Wade couldn’t explain it either. It wasn’t just the nightmares, though both the grades and the nightmares fed into one another, an unholy cocktail of stress dreams and days where he felt like he was sleepwalking through every class. He hit an assignment in his astrophysics class that stumped him, and he hadn’t turned it in, and it was all downhill from there. Why bother? He hadn’t been doing particularly well in that class anyhow. His professor was the most no-nonsense professor in the physics department, and nothing he did ever seemed good enough for her, and so eventually, he stopped trying.

And before he knew it, he was repeating senior year. Twice. He’d just barely made it through his junior year, after all. And then Theo was graduating and North Carolina got hit with an uncharacteristically terrible snowstorm that year—everyone snowed in. The heat broke in his apartment and he just couldn’t get his landlord to get someone out to fix it and he knew—knew he was going to drop out. A disappointment to his mom and dad, same as always.

The night after Theo left, Wade had another Dracula nightmare. Dracula came out of the closet and crept over to where Wade lay, ignoring the chair barring the closet door and the garlic under Wade’s pillow. But this time Wade didn’t wake up before he reached him. He just lay there, stock still, as Dracula kissed him so sweetly. A real kiss, too, not what Bram Stoker called a “kiss”, not a bite. Dracula pressed his lips to the corner of Wade’s mouth, almost his cheek, and then he was gone, faded into mist.

Wade was about to drop out when he met Dr. Mark. It was at some—some job internship fair thingy the school was hosting, and Dr.

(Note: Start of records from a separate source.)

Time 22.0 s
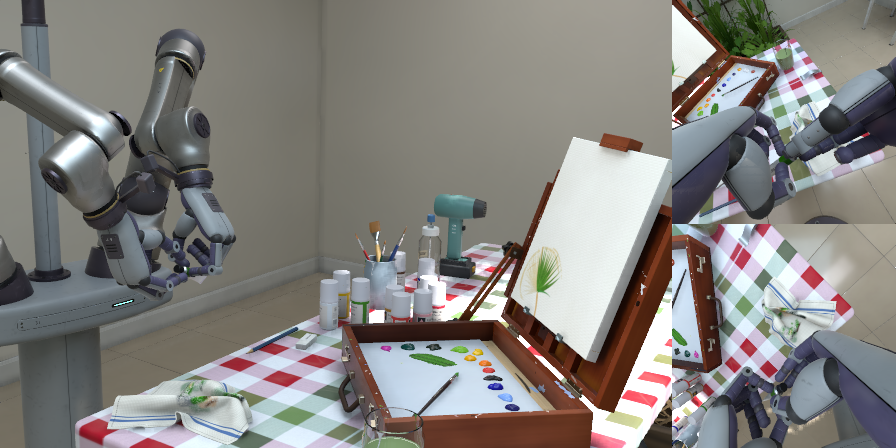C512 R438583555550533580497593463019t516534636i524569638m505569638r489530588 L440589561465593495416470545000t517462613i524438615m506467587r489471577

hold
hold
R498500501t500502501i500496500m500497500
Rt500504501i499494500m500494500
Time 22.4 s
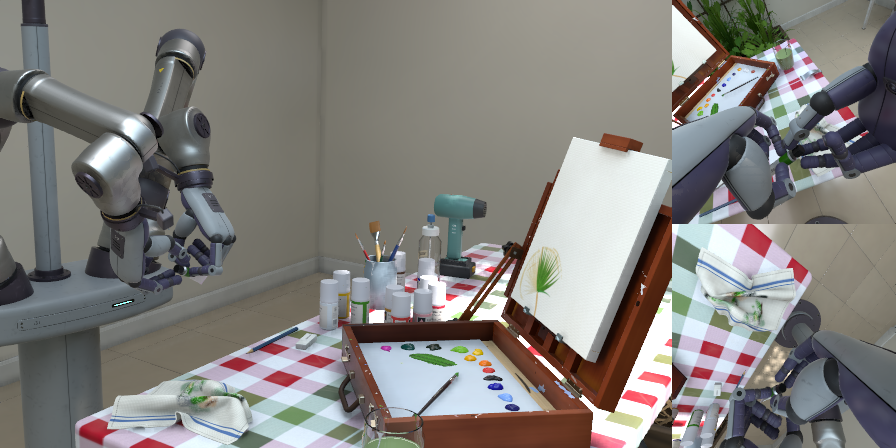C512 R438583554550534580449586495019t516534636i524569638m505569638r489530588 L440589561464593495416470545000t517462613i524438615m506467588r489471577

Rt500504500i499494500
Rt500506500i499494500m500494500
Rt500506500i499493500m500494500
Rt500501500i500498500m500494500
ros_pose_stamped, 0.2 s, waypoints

Mark Forsyth was there representing a pharmaceutical company in Research Triangle Park—Smith-Cline Pharmaceuticals.

“My grades aren’t very good,” Wade admitted after speaking with Dr. Mark for a little while. “I think I’m dropping out after this semester.”

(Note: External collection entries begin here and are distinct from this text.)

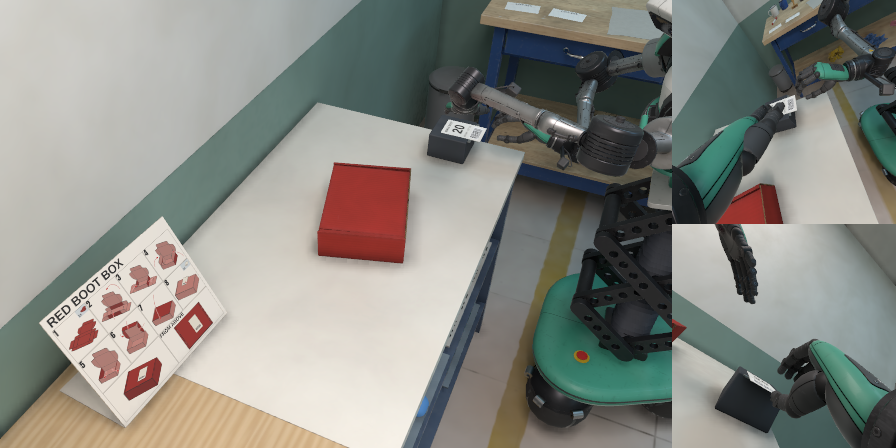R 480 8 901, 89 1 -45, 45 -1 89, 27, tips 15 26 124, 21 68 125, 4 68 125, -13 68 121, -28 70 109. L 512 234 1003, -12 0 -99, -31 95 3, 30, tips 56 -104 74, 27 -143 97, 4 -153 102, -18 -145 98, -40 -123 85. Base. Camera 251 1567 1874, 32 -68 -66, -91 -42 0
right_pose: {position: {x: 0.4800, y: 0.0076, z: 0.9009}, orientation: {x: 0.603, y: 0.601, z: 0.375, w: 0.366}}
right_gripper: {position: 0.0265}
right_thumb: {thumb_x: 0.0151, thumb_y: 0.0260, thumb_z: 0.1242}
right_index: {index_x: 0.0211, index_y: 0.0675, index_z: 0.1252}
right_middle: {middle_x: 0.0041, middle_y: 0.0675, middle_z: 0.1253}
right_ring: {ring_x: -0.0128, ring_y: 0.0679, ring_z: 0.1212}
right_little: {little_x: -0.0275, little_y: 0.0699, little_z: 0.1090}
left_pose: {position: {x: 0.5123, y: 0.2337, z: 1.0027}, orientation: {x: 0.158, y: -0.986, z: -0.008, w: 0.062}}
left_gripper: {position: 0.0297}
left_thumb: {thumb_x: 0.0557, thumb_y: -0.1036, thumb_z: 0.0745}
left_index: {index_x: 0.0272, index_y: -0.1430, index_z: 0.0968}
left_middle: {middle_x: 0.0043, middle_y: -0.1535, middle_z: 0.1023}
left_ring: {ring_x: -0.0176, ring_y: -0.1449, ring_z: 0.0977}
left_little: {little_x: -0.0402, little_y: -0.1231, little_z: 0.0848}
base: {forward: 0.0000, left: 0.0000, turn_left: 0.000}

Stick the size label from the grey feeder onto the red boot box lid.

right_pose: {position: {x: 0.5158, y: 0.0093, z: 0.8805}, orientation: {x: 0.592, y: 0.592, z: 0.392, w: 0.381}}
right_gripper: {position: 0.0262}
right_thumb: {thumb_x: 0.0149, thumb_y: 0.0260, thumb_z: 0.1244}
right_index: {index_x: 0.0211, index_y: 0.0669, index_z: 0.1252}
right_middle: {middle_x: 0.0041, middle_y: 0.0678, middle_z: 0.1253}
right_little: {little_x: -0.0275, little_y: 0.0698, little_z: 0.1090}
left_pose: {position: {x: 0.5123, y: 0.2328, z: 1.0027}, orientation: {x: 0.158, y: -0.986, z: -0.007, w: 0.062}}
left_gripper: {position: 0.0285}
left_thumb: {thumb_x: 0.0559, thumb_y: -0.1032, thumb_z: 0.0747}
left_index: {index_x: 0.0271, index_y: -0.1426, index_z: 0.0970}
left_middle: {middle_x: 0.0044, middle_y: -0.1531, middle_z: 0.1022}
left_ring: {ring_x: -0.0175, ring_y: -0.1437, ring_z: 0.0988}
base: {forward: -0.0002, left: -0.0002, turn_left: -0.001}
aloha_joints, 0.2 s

“Why would you do that?” Dr. Mark asked quizzically. “It honestly seems like you might be a good fit for our organization.”

“Really?”

“Really. Sure, other companies might only care about things like grades and work experience, but at SCP we try to look past what we see on paper. After all, there are certain things no amount of work or school can really prepare you for. But you should get your Bachelor’s. I think you can make it. And if you do, there’s something out here waiting for you.”

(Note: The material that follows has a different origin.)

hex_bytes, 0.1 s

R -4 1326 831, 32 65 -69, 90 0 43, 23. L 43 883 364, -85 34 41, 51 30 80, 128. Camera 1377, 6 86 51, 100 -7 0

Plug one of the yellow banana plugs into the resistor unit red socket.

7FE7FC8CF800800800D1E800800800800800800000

It was kind of an odd thing for a pharmaceuticals rep to say, but Wade found himself nodding. If he could get his degree, and if what Dr. Mark said was true…well, graduating with a steady job lined up sounded better than dropping out with no prospects at all.

Of course, nothing could’ve prepared him for the Foundation, as Dr. Mark had said. But it had to be better than the alternative.

Didn’t it?

That evening he went home. He made chicken soup and called his mom. He’d been studying up on how to go about writing SCP entries, but he didn’t quite have the clinical tone down yet. He’d been okay at lab reports in university but these weren’t exactly lab reports. The format was all wrong. He wasn’t documenting any data, no introduction, no conclusions, no hypothesis. It seemed that so much of the Foundation eschewed the scientific method that it was really no wonder that they were willing to hire a kid who’d barely made it through undergrad.

“Hi sweetie,” his mom said as she picked up the phone.

“Hi Ma.”

“How was work?”

“I’m trying to get the swing of things. It’s very strange here. I’m not used to it yet.”

“I understand. My first real job was pretty hectic too.”

Wade almost laughed. How different could teaching high school English be from working to contain deadly anomalies straight out of science fiction novels?

“You know, maybe the next time you visit, we could see that new Dracula movie.”

“Maybe,” Wade replied, trying not to sound too skeptical. He didn’t really know when he’d be able to visit next, and it was best not to plan for something that may not happen. Besides, he wasn’t too excited about the movie anyway. Unfortunately, in spite of the famous director and pretty solid cast, it wasn’t getting the best reviews. He’d read one that expressed the reviewer’s confusion at casting Mina Harker as Dracula’s reincarnated love, and Wade had to agree. Dracula didn’t have a love, reincarnated or not.